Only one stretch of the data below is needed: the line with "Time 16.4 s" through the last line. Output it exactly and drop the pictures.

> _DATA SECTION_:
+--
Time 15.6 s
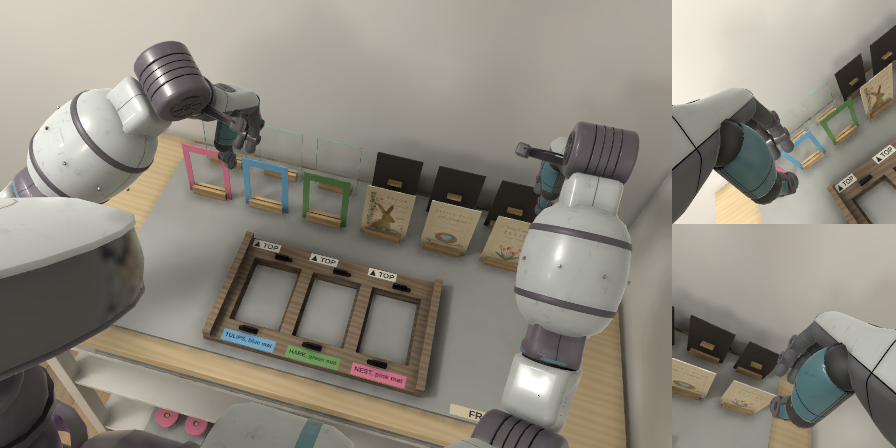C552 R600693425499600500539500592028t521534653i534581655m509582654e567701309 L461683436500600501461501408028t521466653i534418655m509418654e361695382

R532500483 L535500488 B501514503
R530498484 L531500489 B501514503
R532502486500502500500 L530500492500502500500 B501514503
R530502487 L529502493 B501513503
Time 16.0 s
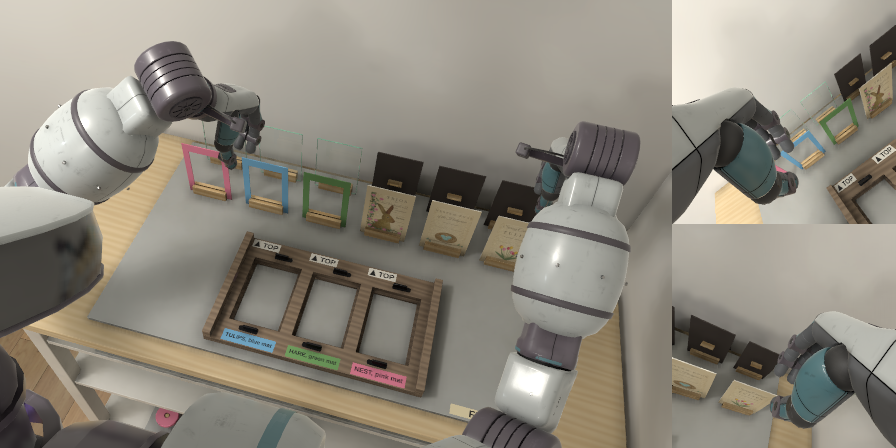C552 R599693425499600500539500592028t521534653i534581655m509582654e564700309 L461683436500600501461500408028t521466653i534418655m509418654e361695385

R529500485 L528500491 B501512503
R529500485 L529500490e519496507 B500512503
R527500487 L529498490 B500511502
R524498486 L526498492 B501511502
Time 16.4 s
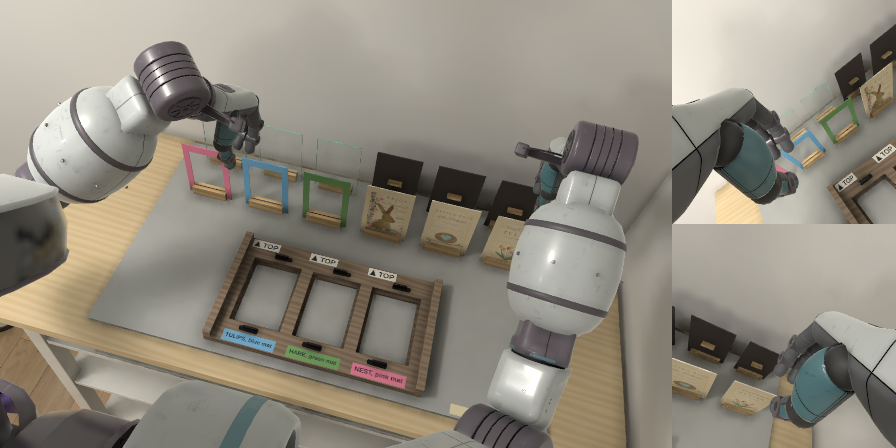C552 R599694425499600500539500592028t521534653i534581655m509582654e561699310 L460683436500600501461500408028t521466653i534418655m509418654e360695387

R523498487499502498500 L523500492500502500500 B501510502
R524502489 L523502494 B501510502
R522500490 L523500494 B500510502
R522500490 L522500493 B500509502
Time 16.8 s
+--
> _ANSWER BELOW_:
Time 16.4 s
C552 R599694425499600500539500592028t521534653i534581655m509582654e561699310 L460683436500600501461500408028t521466653i534418655m509418654e360695387

R523498487499502498500 L523500492500502500500 B501510502
R524502489 L523502494 B501510502
R522500490 L523500494 B500510502
R522500490 L522500493 B500509502
Time 16.8 s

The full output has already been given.